A área da tecnologia nasceu a partir de grandes inspirações e contribuições realizadas por mulheres. Já passou da hora de quebrarmos esse “tabu” de que tecnologia é coisa pra homem

A área da tecnologia nasceu a partir de grandes inspirações e contribuições realizadas por mulheres. O primeiro algoritmo da história foi desenvolvido por Ada Lovelace e algumas das mais importantes linguagens de programação foram criadas pelas Irmãs Mary Kenneth Keller e Grace Hopper. Essas mulheres fizeram história nessa área e devem ser sempre lembradas.

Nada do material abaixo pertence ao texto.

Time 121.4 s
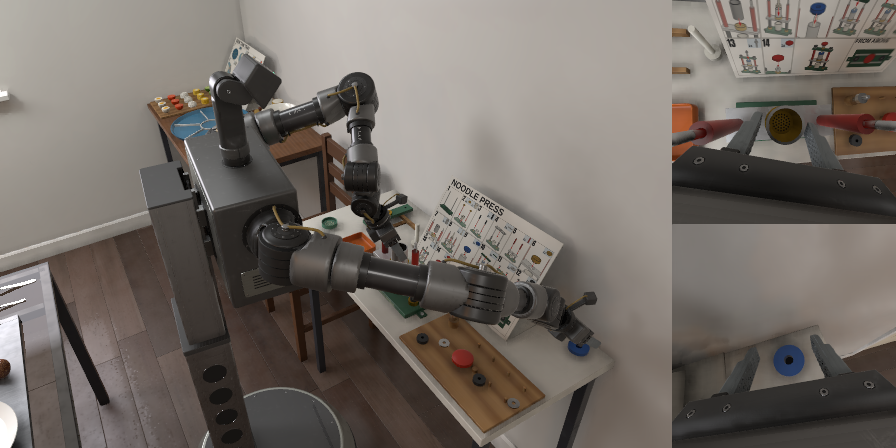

Com tanto protagonismo em seu nascimento, esperava-se que as mulheres tivessem uma participação determinante no mercado de tecnologia na atualidade, mas a realidade não é bem assim. O relatório “Como o Brasil pode fomentar um ecossistema de profissionais digitais?”, lançado pelo BrazilLAB e pela Fundação Brava, em parceria com o Centre for Public Impact (CPI), mostra como nesse setor, a desigualdade de gênero presente em outros espaços da sociedade, também se faz presente.

A análise do perfil de diversidade na área de tecnologias digitais demonstra que o acesso ao mercado de trabalho por grupos como mulheres e negros é desproporcional se analisada a população nacional (majoritariamente feminina e negra). Segundo estimativas do IBGE, em 2018, o Brasil tinha uma população de 51% de mulheres e 49% de homens. Das 47 milhões de vagas de empregos, 44% são ocupadas por mulheres. E quando se observa a proporção por gênero de profissionais no setor de tecnologia a divergência é ainda maior: 37% de mulheres contra 63% de homens. Ou seja, praticamente a cada três vagas, duas são masculinas. Ao analisar os profissionais do setor por raça/cor, a desproporção continua: apenas 30% dos declarados são pardos, negros ou indígenas. 

É claro que o gap de profissionais digitais no Brasil vai muito mais além.  O cenário atual é de grande escassez desses perfis: há uma alta demanda na área e as posições abertas são difíceis de serem preenchidas. Algumas vagas específicas chegam a ficar abertas por mais de dois meses.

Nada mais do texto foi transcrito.